Comment 6 Luke Kenneth Casson Leighton 2021-02-03 12:31:38 GMT
(In reply to Cesar Strauss from comment #5)
> The augmented decoder will stay stateless (purely combinatorial) right? 

yes absolutelyn

> it will need both the 32-bit prefix and the 32-bit suffix at the same time,
> correct?

yes.  at the moment the only augmentation needed is EXTRA2/3 fields.

however later in the future certain combinations of vec2/3/4 will cause DIFFERENT sub-operations.

for example CROSSPRODUCT, CORDIC with compkex numbers, also and especially the mapreduce modes.
 
> Or, will it be split in two stages, so you first decode the prefix (if any),

yes

> then you take the result and use it to post-process the result of the scalar
> decoder?

exactly.  you can see i have started this process in ISACaller

https://git.libre-soc.org/?p=soc.git;a=blob;f=src/soc/decoder/isa/caller.py;h=7730ce198d8d70a4db02a80ab54c0450d678b6b2;hb=9f19947c9887e61f66247ee1ce82ae60bedaf3c6#l611

i could have used PowerDecoder2 to do that task, by adding a CSV file (major1.csv) entry plus a NNN-Form plus some fields.

but, to be honest, when we get to multi-issue, PowerDecoder2 is total overkill, it is better to have a separate vastly simpler SVP64 prefix identifier system.

we discussed that a few months back on the Compressed  bug and jacob came up with a carry-propagation algorithm for multi-issue
Comment 7 Luke Kenneth Casson Leighton 2021-02-03 21:33:43 GMT
(In reply to Cesar Strauss from comment #5)

> Or, will it be split in two stages, so you first decode the prefix (if any),
> then you take the result and use it to post-process the result of the scalar
> decoder?

first thing: identify the prefix using this:
https://git.libre-soc.org/?p=soc.git;a=commitdiff;h=9cc04f05fff07d38c685614190007e107ee8b891

then if that is successfully identified as an svp64 instruction, pass in
the next 32 bits *and* the 24-bit ReMap into PowerDecoder2.

https://git.libre-soc.org/?p=soc.git;a=blob;f=src/soc/decoder/power_decoder2.py;h=2f6c0bdec572db0ab605e83087ec7b72758e704c;hb=9cc04f05fff07d38c685614190007e107ee8b891#l793

now, in theory this could be done in 1 clock cycle, with some MUXes. but for the FSM it is perfectly fine to take more.

note however:

* the SVP64PowerDecoder2 is used in the *first* FSM (simply to identify
  "is this instruction 32 or 64 bit").

  - if it identifies an svp64 prefix it stores the 24-bit ReMap field
    in a latch, then reads *another* 32 bits

* PowerDecoder2 is used in the *second* FSM, receiving zero in the RM
  field if the *first* FSM identified a 32-bit operation.
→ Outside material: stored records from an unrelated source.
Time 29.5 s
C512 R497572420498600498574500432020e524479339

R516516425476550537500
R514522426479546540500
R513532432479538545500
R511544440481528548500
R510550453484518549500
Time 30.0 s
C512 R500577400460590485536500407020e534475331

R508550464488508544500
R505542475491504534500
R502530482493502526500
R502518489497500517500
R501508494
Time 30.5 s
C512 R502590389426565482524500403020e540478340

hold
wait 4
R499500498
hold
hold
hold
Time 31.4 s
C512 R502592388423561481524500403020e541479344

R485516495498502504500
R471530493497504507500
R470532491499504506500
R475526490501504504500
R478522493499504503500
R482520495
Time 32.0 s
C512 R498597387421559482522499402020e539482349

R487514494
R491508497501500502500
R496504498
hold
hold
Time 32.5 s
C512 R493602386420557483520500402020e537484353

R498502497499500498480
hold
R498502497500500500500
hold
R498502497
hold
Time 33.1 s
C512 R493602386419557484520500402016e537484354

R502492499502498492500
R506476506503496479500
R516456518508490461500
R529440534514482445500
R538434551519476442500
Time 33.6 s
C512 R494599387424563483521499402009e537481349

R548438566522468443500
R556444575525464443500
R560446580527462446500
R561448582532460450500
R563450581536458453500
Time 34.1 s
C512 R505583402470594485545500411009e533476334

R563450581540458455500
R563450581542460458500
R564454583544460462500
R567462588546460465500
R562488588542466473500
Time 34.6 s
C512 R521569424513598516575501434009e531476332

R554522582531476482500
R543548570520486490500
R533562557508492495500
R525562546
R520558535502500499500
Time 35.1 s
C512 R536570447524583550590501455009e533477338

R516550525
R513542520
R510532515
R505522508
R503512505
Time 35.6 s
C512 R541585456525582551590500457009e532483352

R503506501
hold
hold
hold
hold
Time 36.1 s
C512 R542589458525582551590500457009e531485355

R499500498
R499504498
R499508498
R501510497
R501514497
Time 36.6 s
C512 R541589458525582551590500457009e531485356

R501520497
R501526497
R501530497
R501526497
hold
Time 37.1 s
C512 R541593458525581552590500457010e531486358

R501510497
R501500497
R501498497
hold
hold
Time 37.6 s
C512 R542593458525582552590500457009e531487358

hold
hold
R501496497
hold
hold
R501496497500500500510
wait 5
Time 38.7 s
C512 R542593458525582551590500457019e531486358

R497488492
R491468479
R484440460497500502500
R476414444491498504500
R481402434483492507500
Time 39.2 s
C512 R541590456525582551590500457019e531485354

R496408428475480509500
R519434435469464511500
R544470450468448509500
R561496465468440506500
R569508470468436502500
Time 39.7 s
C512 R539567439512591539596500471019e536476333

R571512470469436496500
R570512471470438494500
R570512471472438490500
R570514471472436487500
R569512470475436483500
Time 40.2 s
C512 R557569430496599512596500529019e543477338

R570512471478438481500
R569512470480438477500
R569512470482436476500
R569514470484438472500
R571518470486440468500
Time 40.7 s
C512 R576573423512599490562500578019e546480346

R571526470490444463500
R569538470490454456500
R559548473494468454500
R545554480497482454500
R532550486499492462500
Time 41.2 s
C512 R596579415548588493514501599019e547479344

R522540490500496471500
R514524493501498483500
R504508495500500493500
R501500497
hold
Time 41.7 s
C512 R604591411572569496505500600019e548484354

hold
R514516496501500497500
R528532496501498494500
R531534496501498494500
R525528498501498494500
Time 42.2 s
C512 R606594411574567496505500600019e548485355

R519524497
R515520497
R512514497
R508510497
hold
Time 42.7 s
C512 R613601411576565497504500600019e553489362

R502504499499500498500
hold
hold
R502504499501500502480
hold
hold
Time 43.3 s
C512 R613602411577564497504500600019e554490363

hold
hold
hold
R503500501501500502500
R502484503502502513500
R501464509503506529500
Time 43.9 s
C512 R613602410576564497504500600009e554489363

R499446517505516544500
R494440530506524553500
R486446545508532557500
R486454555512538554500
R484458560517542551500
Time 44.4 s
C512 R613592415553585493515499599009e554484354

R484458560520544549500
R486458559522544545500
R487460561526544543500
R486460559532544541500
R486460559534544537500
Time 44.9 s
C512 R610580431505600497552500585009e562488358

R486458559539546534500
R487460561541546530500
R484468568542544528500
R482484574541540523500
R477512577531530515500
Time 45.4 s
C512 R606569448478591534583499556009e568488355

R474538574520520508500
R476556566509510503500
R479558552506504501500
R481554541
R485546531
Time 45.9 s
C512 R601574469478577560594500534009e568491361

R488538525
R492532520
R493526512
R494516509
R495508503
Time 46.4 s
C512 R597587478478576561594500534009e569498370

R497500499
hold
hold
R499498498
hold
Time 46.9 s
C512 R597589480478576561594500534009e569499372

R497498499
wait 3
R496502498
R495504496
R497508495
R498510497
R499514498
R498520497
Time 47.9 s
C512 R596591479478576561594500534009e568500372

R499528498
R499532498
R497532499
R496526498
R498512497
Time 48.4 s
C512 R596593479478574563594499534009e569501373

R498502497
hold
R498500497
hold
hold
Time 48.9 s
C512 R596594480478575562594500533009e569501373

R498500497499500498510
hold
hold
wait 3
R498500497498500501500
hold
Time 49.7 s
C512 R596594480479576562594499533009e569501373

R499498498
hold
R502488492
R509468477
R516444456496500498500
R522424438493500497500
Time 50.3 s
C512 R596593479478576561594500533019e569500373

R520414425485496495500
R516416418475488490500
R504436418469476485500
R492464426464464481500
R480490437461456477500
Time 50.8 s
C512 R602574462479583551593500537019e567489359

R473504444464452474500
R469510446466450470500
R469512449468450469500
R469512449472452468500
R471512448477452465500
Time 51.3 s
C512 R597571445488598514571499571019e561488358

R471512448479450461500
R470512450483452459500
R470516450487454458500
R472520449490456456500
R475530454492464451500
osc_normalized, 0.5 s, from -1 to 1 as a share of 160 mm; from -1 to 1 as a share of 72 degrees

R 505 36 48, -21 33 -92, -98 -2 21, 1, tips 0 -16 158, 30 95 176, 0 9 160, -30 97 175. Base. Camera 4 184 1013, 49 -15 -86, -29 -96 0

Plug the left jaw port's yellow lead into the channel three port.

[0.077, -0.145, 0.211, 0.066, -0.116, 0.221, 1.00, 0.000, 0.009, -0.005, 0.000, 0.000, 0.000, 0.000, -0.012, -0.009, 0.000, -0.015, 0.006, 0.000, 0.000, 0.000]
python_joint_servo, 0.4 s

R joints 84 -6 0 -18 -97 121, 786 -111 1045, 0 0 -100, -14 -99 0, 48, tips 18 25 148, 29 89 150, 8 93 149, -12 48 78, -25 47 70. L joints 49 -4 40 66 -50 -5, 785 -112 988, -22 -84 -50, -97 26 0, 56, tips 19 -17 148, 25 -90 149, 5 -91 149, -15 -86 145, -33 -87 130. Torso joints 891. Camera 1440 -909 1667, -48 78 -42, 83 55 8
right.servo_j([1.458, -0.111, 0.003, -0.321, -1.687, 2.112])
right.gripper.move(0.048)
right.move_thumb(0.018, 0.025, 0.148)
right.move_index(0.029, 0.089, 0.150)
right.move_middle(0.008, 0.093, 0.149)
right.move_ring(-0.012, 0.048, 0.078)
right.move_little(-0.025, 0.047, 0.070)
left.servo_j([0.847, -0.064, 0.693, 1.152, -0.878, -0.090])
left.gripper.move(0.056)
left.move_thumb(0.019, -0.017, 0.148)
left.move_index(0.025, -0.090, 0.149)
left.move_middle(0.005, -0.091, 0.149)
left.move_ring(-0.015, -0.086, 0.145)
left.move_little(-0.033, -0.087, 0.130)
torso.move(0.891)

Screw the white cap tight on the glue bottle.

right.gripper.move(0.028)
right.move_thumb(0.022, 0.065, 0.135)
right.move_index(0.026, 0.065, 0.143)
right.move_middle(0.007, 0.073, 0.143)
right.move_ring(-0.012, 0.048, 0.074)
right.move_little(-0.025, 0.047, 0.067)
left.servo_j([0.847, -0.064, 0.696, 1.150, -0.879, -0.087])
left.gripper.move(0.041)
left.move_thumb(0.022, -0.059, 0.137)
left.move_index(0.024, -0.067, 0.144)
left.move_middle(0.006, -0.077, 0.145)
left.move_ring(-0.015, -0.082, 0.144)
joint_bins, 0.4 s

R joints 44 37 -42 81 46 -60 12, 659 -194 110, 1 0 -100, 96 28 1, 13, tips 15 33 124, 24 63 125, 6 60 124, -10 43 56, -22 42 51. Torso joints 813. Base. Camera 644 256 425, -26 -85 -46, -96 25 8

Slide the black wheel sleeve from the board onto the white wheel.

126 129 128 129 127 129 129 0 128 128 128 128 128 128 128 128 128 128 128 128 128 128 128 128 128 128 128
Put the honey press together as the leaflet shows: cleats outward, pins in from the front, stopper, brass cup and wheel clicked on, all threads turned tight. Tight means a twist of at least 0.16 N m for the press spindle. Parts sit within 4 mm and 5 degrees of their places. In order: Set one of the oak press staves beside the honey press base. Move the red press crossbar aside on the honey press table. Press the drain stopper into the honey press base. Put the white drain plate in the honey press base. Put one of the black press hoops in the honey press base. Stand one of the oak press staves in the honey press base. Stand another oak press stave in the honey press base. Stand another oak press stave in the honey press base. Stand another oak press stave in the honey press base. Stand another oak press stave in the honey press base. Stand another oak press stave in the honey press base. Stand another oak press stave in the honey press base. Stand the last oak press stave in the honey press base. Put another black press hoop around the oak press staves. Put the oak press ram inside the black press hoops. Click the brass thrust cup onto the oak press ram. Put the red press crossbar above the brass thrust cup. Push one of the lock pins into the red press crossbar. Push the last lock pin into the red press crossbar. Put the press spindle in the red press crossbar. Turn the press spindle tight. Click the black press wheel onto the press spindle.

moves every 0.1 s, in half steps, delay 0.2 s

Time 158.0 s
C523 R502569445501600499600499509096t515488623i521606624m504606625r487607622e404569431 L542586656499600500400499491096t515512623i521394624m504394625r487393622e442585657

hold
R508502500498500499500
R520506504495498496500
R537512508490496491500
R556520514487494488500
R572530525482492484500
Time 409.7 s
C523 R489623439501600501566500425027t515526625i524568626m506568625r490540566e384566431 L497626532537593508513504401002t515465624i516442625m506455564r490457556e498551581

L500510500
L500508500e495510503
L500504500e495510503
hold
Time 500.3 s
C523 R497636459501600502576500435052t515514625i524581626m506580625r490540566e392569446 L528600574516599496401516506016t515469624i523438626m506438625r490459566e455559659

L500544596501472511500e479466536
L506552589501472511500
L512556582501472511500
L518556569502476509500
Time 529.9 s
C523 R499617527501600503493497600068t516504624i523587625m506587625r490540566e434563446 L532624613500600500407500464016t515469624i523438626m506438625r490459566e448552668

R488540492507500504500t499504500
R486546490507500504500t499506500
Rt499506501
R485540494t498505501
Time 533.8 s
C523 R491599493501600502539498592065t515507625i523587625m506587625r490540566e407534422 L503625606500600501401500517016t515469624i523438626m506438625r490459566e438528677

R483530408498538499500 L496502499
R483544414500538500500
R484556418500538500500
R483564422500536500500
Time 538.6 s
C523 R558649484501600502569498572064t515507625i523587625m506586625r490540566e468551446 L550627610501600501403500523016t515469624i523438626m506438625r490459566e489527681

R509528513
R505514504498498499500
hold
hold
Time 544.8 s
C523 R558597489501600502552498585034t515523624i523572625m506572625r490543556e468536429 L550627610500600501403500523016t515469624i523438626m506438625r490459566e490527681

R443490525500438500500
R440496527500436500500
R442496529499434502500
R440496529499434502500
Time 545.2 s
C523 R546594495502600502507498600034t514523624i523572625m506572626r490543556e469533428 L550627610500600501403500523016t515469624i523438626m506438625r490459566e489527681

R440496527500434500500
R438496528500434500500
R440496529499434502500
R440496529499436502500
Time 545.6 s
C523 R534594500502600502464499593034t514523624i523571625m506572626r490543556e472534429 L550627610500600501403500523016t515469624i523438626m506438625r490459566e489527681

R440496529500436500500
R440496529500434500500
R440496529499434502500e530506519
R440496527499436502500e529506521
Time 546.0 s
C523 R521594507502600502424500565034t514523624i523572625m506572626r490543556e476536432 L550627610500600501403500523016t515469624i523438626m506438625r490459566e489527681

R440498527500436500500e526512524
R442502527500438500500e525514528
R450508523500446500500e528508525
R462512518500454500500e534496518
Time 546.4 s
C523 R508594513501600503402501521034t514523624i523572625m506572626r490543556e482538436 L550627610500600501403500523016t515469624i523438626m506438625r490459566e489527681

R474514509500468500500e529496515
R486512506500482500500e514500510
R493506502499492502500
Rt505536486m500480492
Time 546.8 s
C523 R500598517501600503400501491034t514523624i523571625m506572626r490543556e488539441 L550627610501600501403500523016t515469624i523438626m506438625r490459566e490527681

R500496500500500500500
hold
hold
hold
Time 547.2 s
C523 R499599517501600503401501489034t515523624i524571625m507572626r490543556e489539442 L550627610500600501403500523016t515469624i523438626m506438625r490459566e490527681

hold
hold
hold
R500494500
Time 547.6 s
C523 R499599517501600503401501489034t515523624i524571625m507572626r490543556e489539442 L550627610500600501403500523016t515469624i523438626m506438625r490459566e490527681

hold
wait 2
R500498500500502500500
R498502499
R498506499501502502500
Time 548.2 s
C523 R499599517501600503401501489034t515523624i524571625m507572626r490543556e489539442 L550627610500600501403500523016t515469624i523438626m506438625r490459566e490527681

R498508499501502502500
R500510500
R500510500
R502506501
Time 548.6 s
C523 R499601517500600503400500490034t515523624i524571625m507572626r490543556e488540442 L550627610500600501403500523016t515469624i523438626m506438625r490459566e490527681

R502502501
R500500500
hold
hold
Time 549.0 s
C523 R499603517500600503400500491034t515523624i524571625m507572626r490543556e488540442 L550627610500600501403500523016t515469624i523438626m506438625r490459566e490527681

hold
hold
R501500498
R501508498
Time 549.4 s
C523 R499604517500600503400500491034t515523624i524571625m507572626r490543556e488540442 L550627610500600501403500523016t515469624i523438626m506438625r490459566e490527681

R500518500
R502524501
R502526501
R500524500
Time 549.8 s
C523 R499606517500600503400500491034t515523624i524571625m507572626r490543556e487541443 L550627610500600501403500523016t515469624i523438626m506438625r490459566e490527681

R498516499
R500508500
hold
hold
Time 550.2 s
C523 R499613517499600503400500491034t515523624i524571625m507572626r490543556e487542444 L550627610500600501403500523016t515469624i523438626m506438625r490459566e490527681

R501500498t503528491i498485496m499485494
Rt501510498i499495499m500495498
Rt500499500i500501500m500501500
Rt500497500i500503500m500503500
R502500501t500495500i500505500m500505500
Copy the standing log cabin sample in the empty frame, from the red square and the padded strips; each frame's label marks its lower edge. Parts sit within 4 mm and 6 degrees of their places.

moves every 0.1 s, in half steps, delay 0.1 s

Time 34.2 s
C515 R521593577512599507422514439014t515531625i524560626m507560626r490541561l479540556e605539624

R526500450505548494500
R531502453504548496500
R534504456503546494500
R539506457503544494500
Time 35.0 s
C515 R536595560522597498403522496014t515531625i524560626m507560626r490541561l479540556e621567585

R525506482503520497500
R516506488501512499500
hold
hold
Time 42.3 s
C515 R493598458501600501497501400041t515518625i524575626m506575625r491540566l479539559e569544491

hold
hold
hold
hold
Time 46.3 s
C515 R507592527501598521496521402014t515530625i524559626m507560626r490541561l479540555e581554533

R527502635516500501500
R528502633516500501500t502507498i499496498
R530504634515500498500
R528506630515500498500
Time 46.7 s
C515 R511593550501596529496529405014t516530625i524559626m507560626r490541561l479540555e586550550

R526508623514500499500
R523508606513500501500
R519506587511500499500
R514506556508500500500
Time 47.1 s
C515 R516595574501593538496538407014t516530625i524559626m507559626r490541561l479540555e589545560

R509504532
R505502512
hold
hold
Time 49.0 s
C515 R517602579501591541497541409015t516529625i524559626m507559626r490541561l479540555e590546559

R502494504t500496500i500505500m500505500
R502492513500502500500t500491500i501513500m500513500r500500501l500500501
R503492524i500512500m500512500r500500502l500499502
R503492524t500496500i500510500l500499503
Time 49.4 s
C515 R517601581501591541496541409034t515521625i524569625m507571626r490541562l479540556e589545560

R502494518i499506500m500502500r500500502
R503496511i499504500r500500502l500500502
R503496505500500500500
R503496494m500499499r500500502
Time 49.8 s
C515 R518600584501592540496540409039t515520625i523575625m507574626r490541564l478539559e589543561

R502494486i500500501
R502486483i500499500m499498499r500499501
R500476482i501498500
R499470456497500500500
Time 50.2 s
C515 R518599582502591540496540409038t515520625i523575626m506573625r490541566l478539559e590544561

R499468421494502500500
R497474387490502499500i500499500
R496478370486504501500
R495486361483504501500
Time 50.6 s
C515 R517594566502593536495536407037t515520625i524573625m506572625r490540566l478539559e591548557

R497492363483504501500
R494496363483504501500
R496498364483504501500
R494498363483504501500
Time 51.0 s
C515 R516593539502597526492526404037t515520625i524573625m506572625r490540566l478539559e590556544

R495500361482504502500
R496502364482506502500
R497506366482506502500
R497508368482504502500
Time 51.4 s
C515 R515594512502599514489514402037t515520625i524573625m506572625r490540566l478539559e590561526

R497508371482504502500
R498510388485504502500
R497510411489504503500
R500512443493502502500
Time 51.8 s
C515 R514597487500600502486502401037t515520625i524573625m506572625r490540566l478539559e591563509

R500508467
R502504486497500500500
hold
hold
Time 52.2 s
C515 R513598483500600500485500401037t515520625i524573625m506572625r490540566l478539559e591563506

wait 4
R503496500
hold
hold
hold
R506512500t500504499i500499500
first FSM reads from instruction fetch and identifies length.

second FSM does decode-and-execute *only*.


but, long before that is done, the split into two FSMs, and processing of 32-bit instructions *only*, must be carried out.  no involvement of svp64 at all.
Comment 8 Luke Kenneth Casson Leighton 2021-03-07 16:15:05 GMT
mode decoder here:

https://git.libre-soc.org/?p=soc.git;a=blob;f=src/soc/decoder/power_svp64_rm.py;hb=HEAD

mostly recognises the differences between standard RM Mode, LDST-immediate and LDST-indexed.